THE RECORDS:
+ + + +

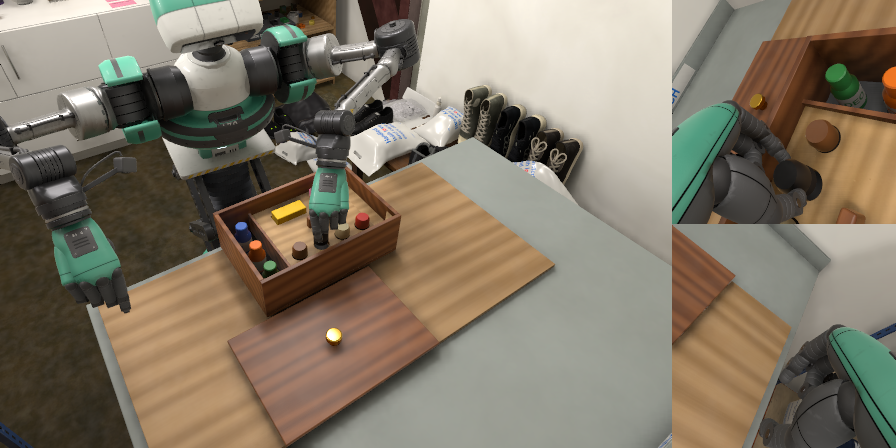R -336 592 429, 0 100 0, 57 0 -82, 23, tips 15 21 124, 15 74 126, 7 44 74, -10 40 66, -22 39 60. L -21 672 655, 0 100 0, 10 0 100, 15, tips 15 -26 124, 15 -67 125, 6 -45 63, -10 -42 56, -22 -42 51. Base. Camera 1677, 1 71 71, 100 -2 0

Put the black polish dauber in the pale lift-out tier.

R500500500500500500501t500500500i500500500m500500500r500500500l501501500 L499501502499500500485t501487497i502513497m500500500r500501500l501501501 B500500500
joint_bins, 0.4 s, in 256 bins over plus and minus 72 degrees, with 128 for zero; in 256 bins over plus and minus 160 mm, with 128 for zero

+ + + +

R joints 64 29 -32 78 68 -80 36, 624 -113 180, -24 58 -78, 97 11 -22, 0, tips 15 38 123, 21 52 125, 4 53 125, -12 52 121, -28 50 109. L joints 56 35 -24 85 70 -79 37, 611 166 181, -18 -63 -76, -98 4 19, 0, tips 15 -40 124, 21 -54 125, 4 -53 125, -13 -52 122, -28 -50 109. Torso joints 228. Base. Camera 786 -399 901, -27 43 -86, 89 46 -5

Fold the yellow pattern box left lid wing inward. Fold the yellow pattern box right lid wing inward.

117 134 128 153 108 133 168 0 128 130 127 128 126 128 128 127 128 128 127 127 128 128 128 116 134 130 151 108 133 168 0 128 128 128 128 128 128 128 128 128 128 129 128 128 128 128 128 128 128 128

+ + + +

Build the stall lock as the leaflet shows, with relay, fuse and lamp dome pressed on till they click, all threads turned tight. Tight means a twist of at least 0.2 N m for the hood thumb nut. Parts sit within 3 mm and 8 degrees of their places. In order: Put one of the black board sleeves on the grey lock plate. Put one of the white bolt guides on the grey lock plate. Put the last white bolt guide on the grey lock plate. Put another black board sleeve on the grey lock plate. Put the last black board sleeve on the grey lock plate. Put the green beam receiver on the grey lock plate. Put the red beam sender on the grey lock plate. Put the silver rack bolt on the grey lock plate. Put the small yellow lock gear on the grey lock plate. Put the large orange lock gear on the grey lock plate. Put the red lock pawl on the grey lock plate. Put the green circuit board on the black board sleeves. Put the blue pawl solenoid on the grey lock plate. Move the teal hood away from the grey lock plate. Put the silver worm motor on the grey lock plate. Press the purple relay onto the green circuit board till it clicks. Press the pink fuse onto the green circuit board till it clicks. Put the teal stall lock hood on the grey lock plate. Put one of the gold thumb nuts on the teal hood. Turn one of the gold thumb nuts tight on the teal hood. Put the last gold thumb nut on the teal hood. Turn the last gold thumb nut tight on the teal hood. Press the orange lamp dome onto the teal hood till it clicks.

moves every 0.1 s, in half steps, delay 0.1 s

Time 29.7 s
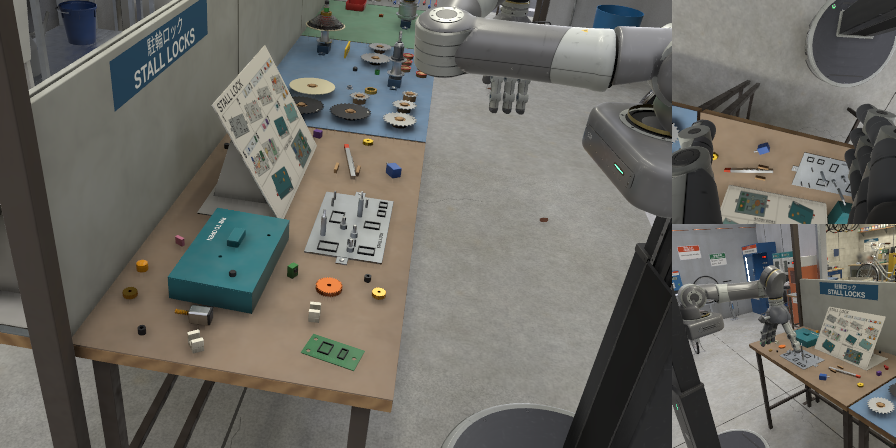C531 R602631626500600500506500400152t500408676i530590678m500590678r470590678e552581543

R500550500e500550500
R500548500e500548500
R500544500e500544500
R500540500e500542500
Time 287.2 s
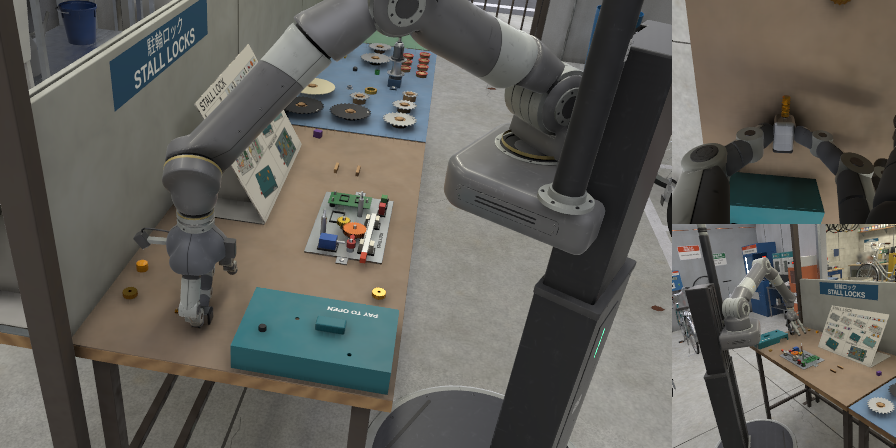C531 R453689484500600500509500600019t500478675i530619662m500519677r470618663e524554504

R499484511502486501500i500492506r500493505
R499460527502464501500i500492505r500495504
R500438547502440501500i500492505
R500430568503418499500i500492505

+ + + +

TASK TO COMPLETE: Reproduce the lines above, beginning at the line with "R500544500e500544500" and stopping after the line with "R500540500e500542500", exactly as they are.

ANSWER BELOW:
R500544500e500544500
R500540500e500542500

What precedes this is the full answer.